The study of history traditionally brings to mind images of dark, winding archives and the smell of dust; visions of academics poring through piles of documents to uncover secrets and find the missing piece, piles that are invariably too small to cover the subject and too high to be worked through.
But thanks to the internet, an almost inconceivable amount of sources are now available to the historian. The basis of historical research – manuscripts, rare books, images, and documents of a private and administrative nature like letters and financial plans – can now be accessed from almost everywhere. And this increased quantity of available historical sources doesn’t just mean that we now know it better. It means that now, we can know it differently. This quantity has affected the nature of our research. It has not only changed the kinds of answers historical study can provide, but also what questions we ask.
History comes in two flavours.
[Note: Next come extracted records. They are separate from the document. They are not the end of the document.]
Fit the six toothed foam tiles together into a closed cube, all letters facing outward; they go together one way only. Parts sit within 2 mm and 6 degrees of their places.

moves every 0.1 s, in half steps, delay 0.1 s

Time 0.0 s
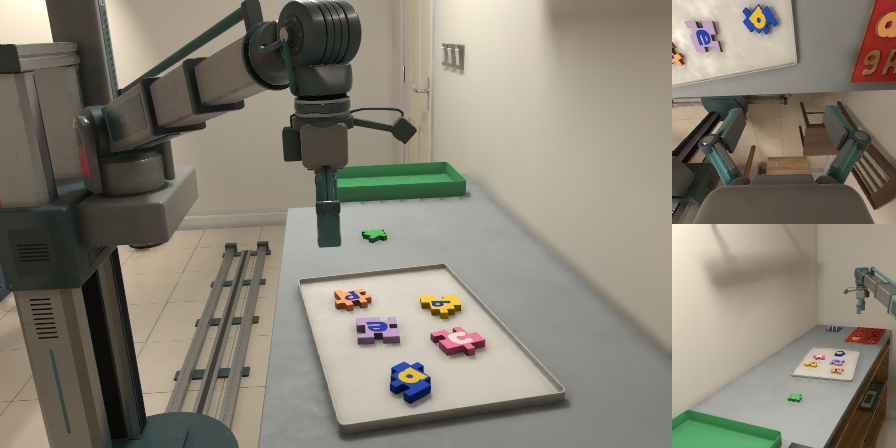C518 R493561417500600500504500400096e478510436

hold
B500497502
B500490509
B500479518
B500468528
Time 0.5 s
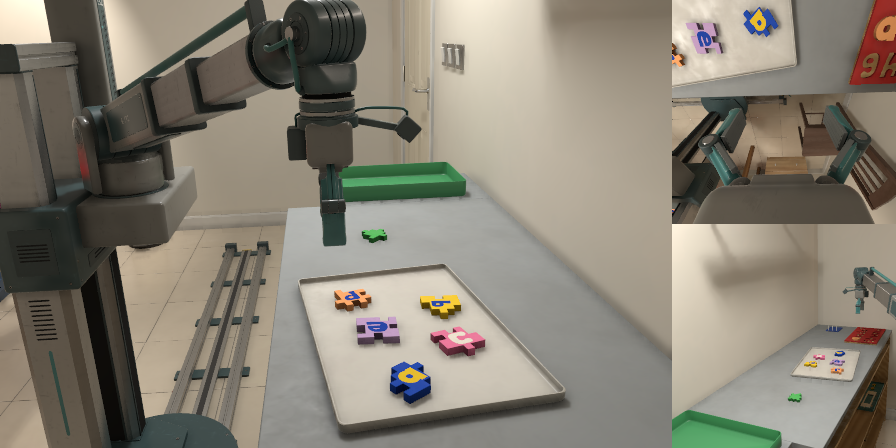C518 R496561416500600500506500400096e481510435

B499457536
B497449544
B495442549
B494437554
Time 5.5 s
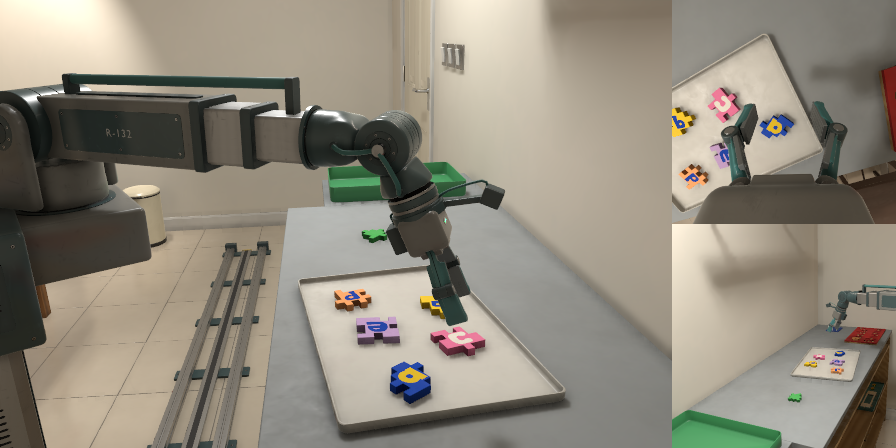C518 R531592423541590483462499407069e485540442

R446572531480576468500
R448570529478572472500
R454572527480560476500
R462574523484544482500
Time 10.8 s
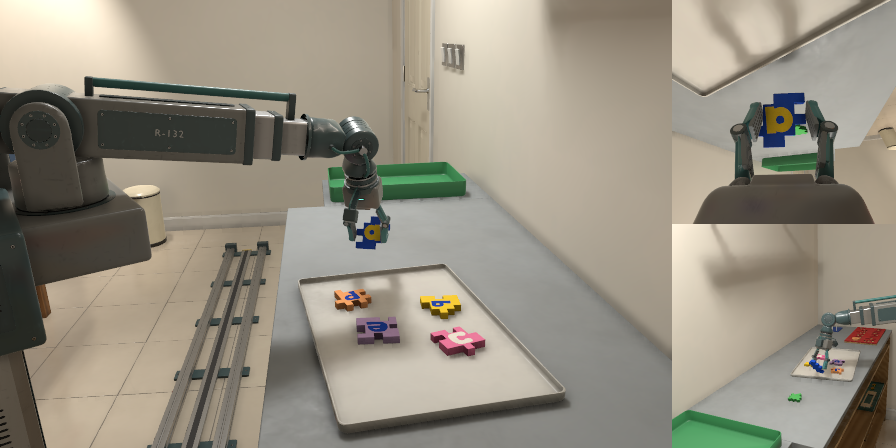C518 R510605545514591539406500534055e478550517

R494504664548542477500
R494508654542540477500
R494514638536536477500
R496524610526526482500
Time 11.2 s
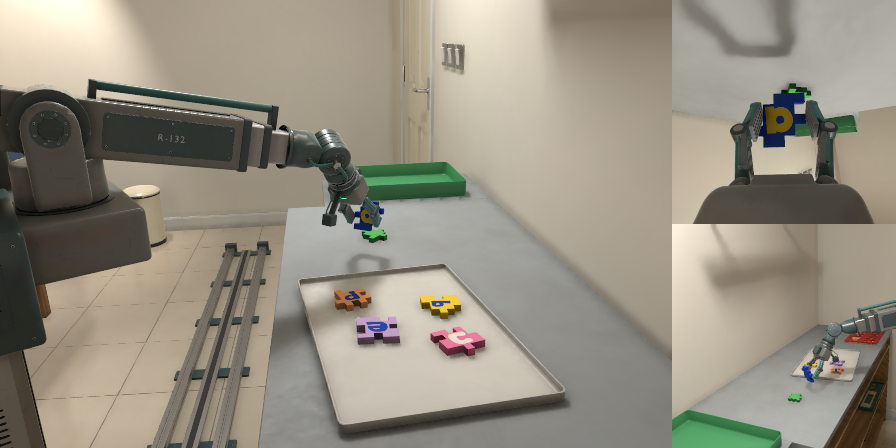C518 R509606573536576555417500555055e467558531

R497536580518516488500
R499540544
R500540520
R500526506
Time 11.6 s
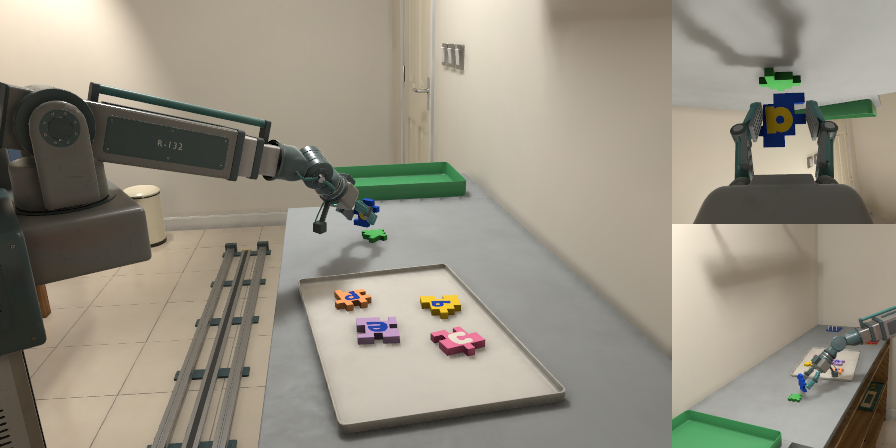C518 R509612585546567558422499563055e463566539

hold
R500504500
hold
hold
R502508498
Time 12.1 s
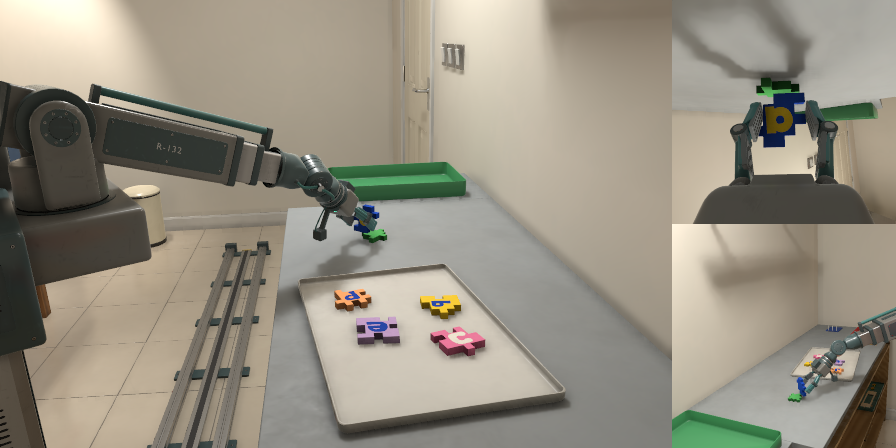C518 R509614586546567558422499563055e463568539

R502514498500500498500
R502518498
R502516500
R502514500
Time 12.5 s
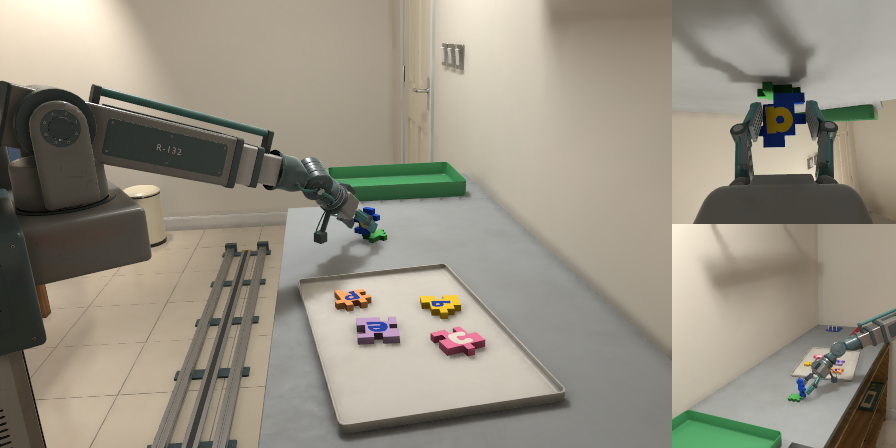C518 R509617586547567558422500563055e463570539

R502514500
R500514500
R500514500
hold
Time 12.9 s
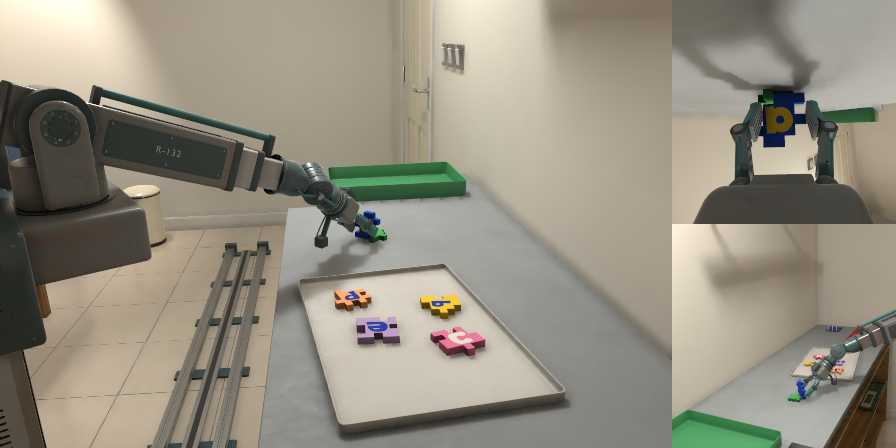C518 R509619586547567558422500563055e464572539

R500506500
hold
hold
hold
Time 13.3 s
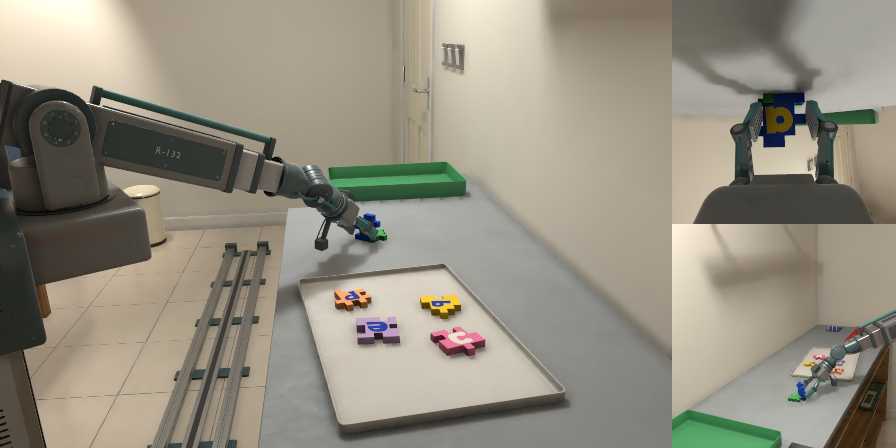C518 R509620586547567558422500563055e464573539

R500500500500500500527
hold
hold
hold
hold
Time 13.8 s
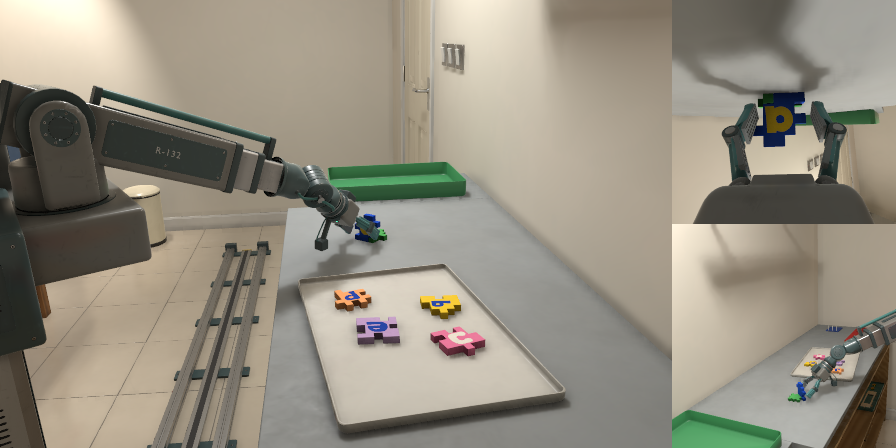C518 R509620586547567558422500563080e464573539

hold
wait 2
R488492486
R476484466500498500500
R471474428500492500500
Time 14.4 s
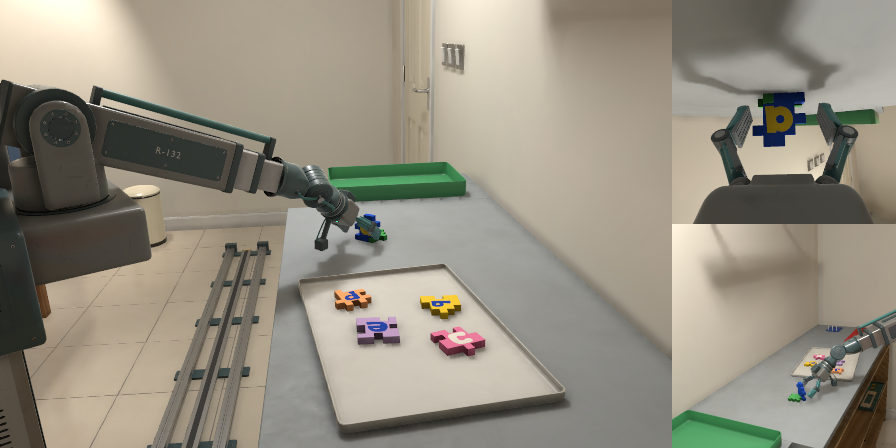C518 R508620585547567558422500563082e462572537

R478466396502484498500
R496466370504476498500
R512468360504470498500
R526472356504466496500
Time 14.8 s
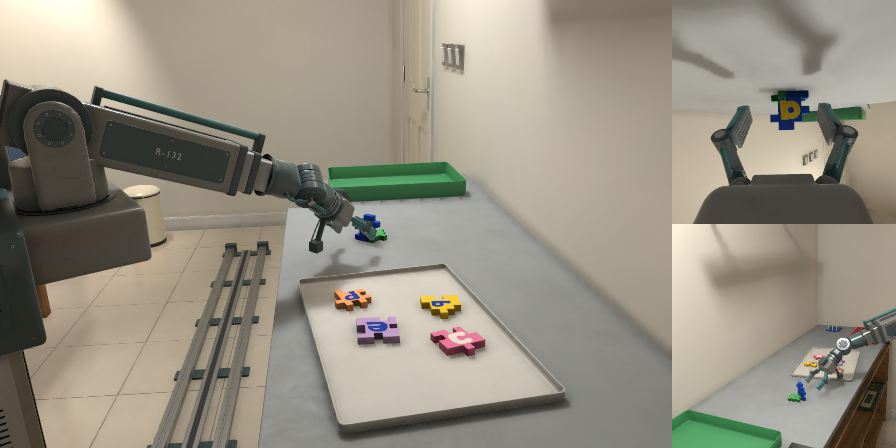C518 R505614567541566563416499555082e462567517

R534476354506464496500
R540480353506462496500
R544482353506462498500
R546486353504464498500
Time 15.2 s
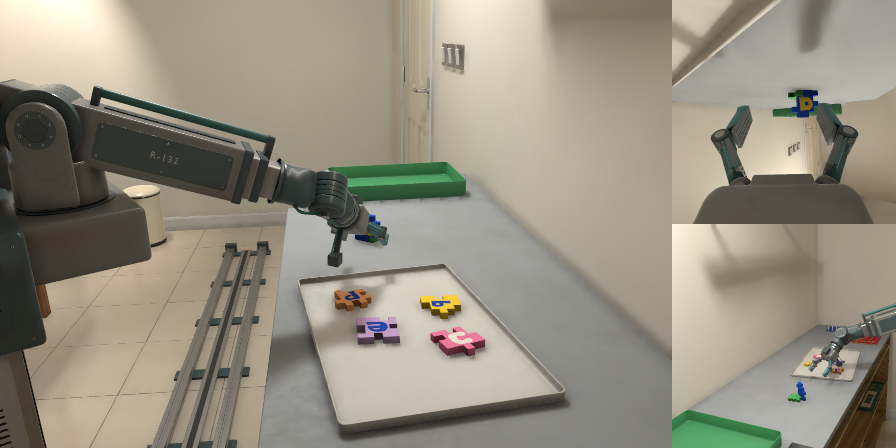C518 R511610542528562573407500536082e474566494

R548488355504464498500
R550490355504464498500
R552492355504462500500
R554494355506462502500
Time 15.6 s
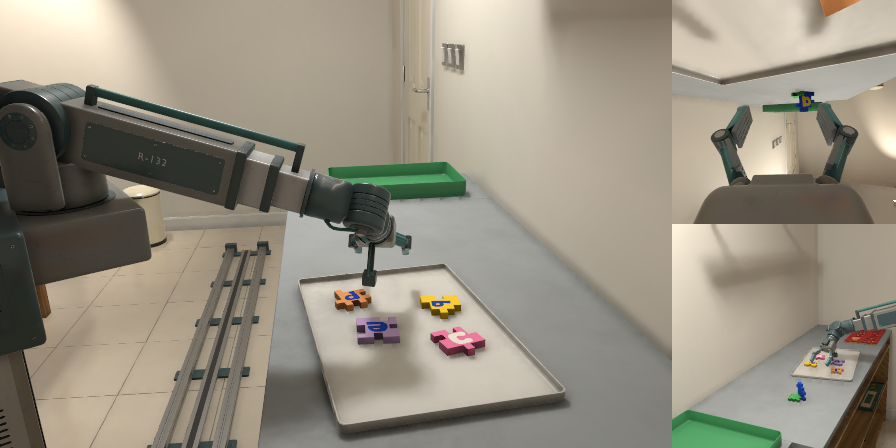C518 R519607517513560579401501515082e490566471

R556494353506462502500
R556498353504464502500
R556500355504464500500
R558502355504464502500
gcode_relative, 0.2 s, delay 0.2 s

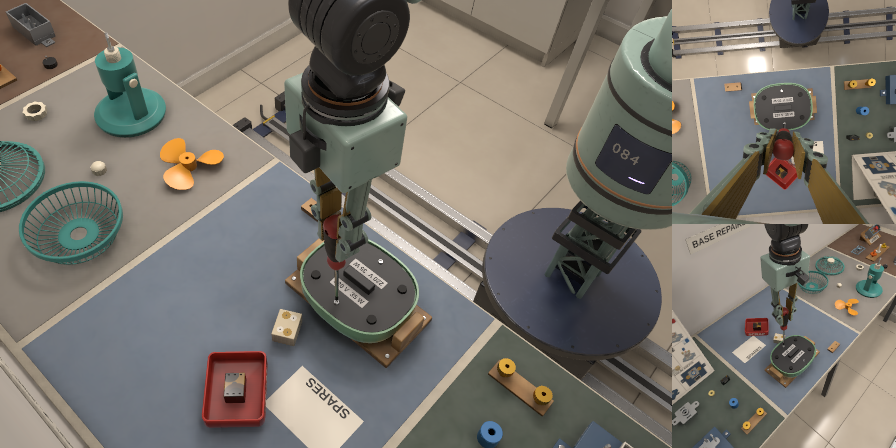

There’s what I call micro history, and then there’s long-durée historical reconstruction. The first is characterised by detailed but temporally and spatially limited case studies; the second is rather a second-order reflection oriented by a historical hypothesis. This sort embraces a long spatial and temporal span but is informed by a limited number of selected case studies.
This has long restricted the kind of history that can be studied. But by mathematically analysing large historical data sets, it becomes possible to integrate the two approaches, conducting deep source analysis systematically while covering long spatial and temporal distances. In the field of history of science, which I work in, this is allowing us to investigate how the scientific knowledge systems that now dictate our lives formed.
Why is this possible? First, because the selection of sources against which historical hypotheses are proved, modified and sometimes rejected has increased. But also because such an increased number of sources allows for the consideration of more perspectives simultaneously.
A new history
For instance, historians of knowledge can now not only consider a much larger corpus of sources, such as a large quantity of scientific treatises from the past, but also the sources concerned with the institutional, economic and social context in which such treaties were produced. Historians have long called for a contextualised history of knowledge, but until now, long-durée historical reconstructions could only connect a few well studied examples by means of specific hypotheses of an economic or conceptual nature.
But if a much larger corpus of sources is able to be considered and analysed in detail, we can reflect more broadly about mechanisms of knowledge evolution. This allows us to move toward a more abstract understanding of our past. We can speak about the mechanisms of history – and other humanities – in a totally new, informed way.
An entire new discipline – the digital humanities – emerged in order to allow scholars to manage this wealth of information. Historical sources, their electronic copies and bibliographic metadata are increasingly immersed in a frame of annotations, ideas and relations electronically produced by historians while studying our material and intellectual heritage. Appropriate repositories have been created for all this data and a standard format for its preservation and reuse independently from these platforms and tools is being developed.
Open access to data, even more than to publications, is therefore becoming imperative. History writing is leading the humanities to contribute to that new frontier of science called big data.
So historians now have to get their heads around mathematics, too. While a database is never much more than an expression of arithmetic or linear algebra, the increasing amount of available data is calling for a more sophisticated approach. By joining force with sociology, history writing is now entering a new phase, characterised by the application of algorithms and work flows borrowed from the field of social network analysis.
Historical data is being explored by means of graph visualisations and network parameters. In particular, some models and packages allow historians to simulate how networks are changed by the decisions of those involved. These simulations are based on hypotheses that are formulated by the historians and hard-coded in the scripts. One example hypotheses could be “religious differences do not represent any obstacle for communication in the scientific society”.
For example, the historian Ingeborg van Vugt has used this multi-layered approach to explore the different ways in which information circulated in the Republic of Letters, the long-distance intellectual community of the late 17th and 18th centuries in Europe and America. Such research allows us to better visualise how the Age of Enlightenment, driven forward by these intellectuals, developed. The next step could be to statistically model this network, and so be able to pursue her research question by integrating an even broader wealth of data.
A network model for studies in history of knowledge has to consider an unusually varied set of data. There is the data of a social nature concerned with people and organisations; that concerned with material aspects of history, such as the conservation life of a book; and the data that represent the actual knowledge, the content of the sources. These are three different levels of one and the same evolving network for which explanatory mathematical models have been rarely conceived and even less realised. From this perspective, history writing is even about to challenge applied statistics.
Although mathematical modelling in the frame of history is clearly at its first steps, its introduction already appears unstoppable. This is creating the conditions for the emergence of a new vision, according to which we might be able to develop general mathematical models to explain how ideas and knowledge changed from a social and historical perspective. Perhaps we could even use these models in different areas of scientific research dedicated to the present and the future. And in such a future, humanities and exact science will begin to use the same mathematical language.